During a 15-minute hearing early on Friday 6 April in Durban, prosecutors said the 75-year-old has been charged with 16 counts of corruption relating to a multibillion rand arms deal arranged when he was deputy president.

Archbishop William Slattery of Pretoria, spokesperson for the South African Catholic Bishops’ Conference, told America magazine: “Though it is very late in the day, it is very hopeful that the wheels of justice are still turning in South Africa.”

He continued: “The fact that the former state president will now have his day in court to answer before the nation for his decisions while in power will certainly send a well-needed clanging alarm call to many departments and offices of political administration.”

During Friday’s hearing the Durban High Court approved a request to adjourn the case until 8 June so both sides could prepare submissions. A potential trial would take several more months to prepare.

Mr Zuma, who was forced from office in February, denies any wrongdoing and is challenging the decision to prosecute the case.

In a rousing speech given from a podium outside the Durban court, the former President told his thousands of supporters that he was innocent and that his opponents were telling lies.

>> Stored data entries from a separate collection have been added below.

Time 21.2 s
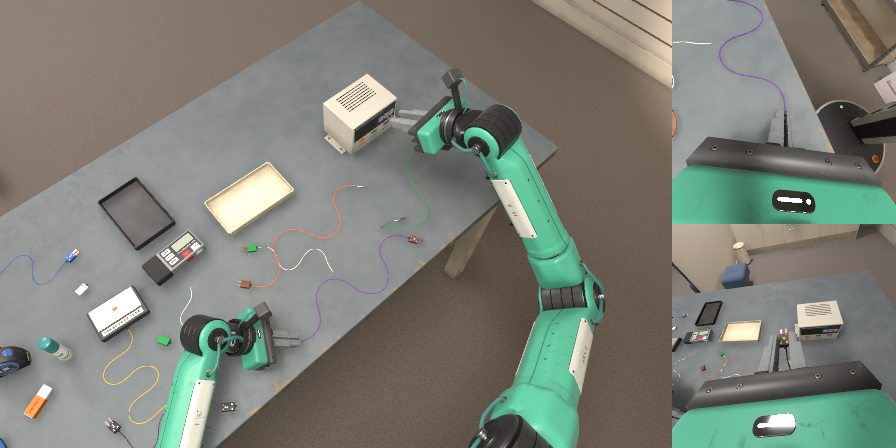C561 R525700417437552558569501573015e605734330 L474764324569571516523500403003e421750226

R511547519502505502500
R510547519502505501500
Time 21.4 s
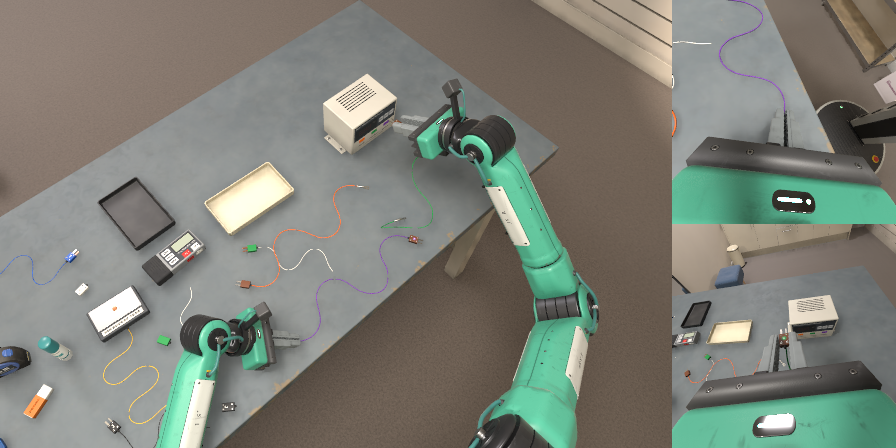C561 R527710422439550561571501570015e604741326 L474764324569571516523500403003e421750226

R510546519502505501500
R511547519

“I can’t believe all the lies that are said about me. I am innocent until proven guilty,” he added, speaking in Zulu.

He then led the crowd in a rendition of “Umshini wami,” a song made popular by the ANC’s armed wing during South Africa’s struggle against apartheid and which translates as “Bring my machine gun”.

Mr Zuma’s charges relate to 783 instances of alleged wrongdoing in the 30 billion rand (£1.8bn) deal with a French arms company during his time as deputy president.

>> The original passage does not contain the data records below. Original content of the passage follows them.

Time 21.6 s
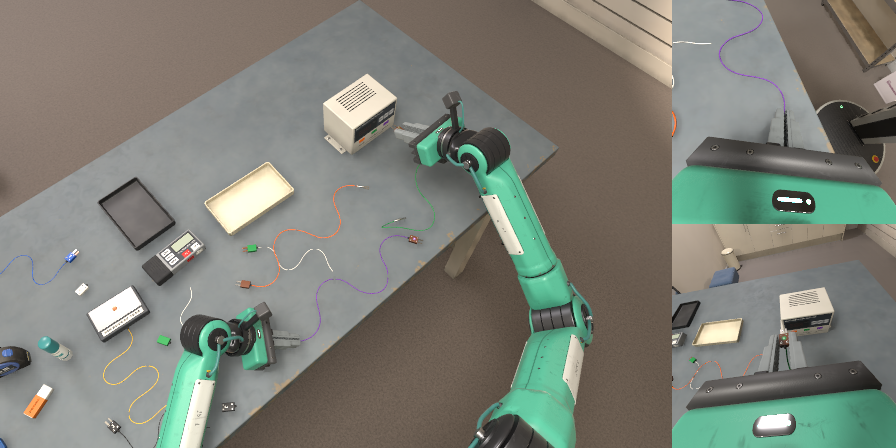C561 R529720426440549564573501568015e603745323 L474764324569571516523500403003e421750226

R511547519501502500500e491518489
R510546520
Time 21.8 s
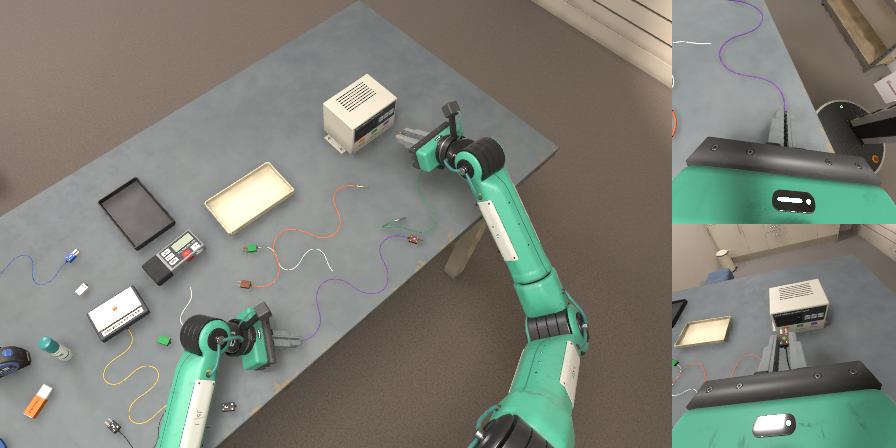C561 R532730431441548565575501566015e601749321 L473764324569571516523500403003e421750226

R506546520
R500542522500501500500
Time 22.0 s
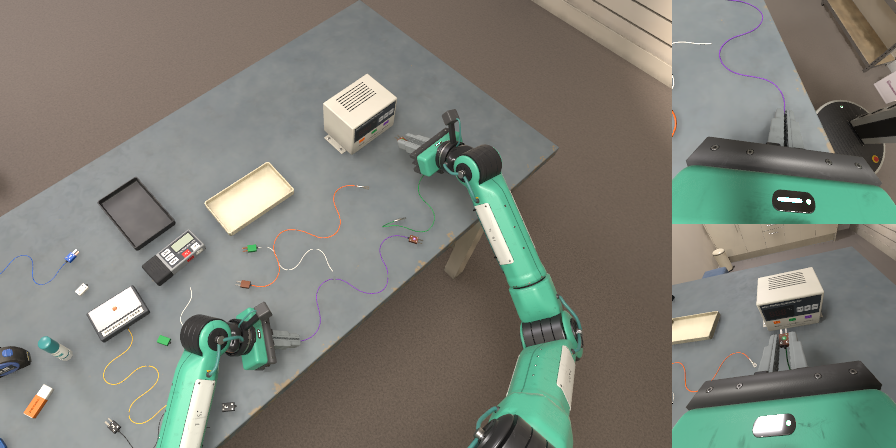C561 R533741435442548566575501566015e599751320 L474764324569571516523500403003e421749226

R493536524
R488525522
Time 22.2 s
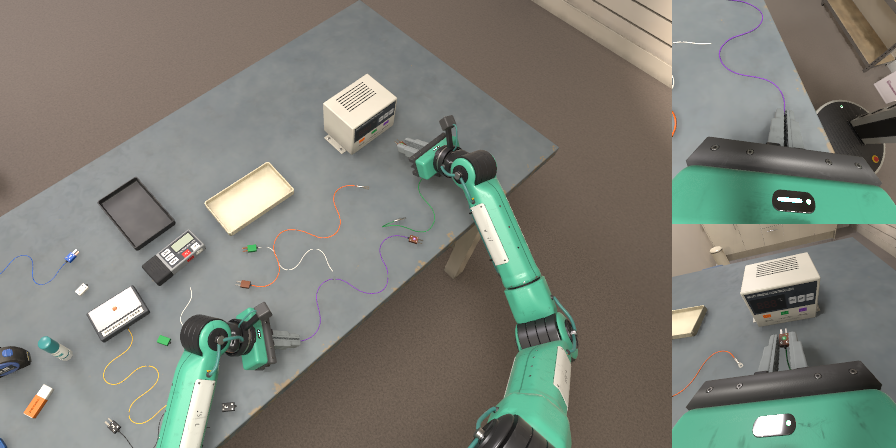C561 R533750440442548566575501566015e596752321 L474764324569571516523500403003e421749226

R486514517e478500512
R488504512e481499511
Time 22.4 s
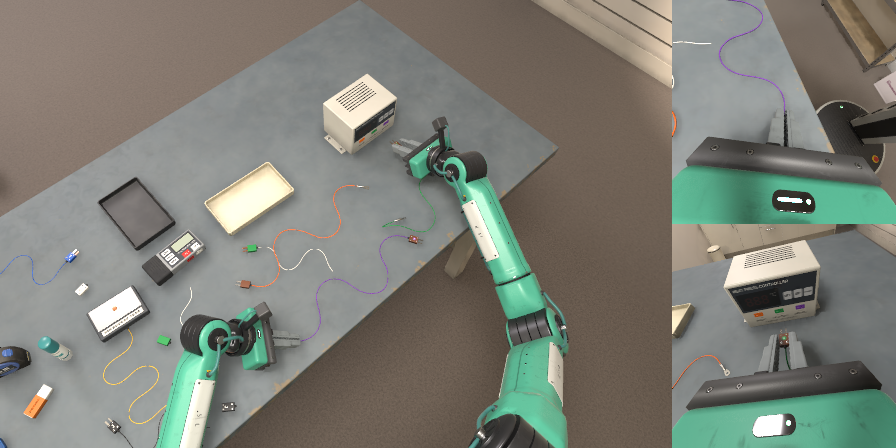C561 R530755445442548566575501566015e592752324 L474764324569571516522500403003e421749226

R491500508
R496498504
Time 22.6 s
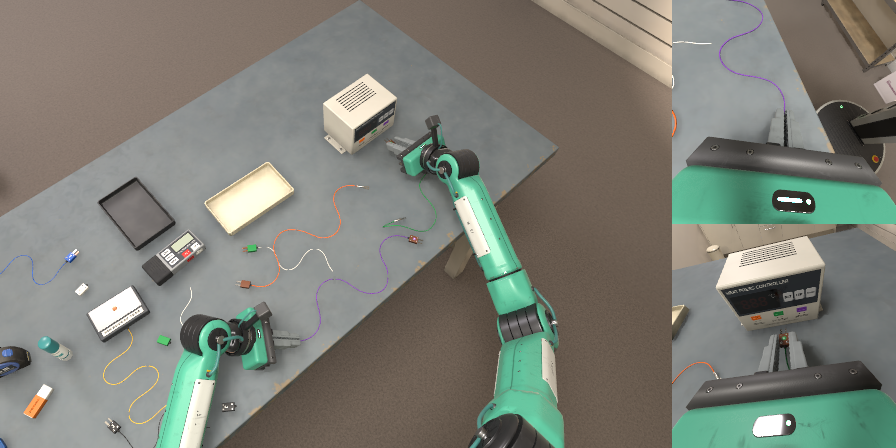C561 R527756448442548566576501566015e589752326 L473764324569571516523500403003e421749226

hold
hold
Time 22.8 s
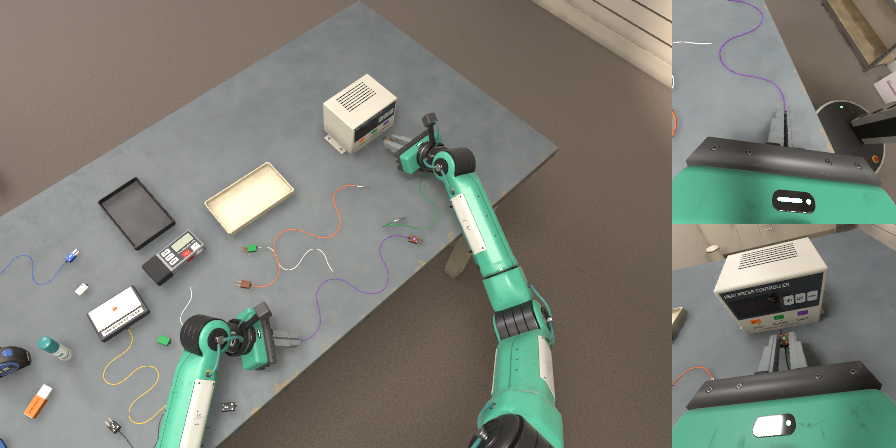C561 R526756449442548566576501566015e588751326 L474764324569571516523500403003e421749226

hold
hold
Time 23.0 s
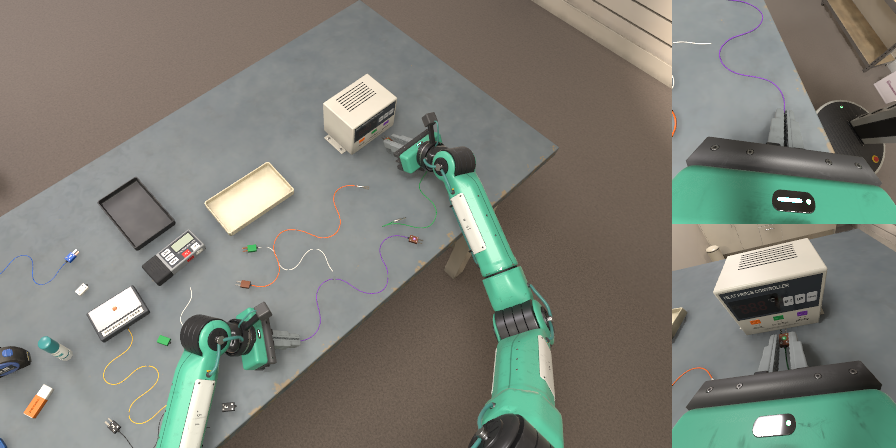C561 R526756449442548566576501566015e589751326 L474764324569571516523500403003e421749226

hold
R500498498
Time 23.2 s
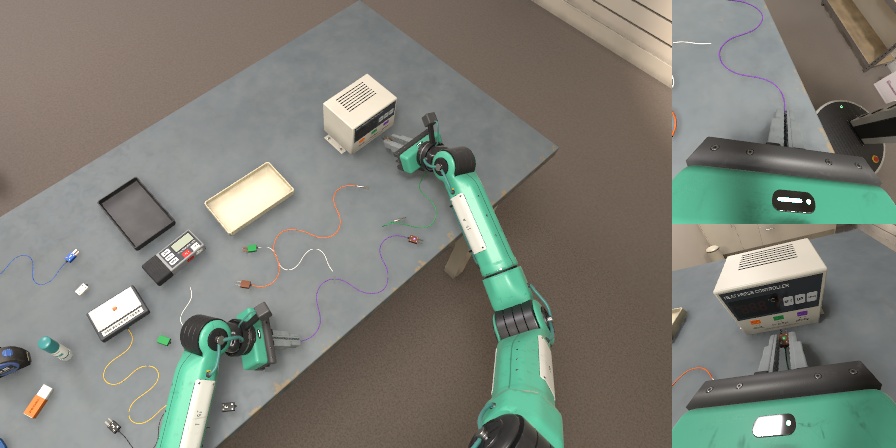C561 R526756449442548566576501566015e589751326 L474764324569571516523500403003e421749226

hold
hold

The charges were set aside in 2009, paving the way for Mr Zuma to run for president, but were re-instated in 2016.

Allegations of corruption dogged Mr Zuma’s time in office, but he has consistently denied any wrong-doing.

South Africa’s chief prosecutor decided that Mr Zuma should be prosecuted last month.

Following his resignation as president of South Africa on 14 February, the country’s bishops said Mr Zuma’s presidency had fostered corruption and dereliction of duty at all levels of government.

“The fact that Mr Zuma has been allowed to hold on to the highest position in the land despite long-standing and overwhelming evidence of his unfitness for office has done immense harm to our country’s international reputation, to its economy and, especially, to its poorest and most vulnerable citizens,” the Southern African Catholic Bishops’ Conference said in a statement.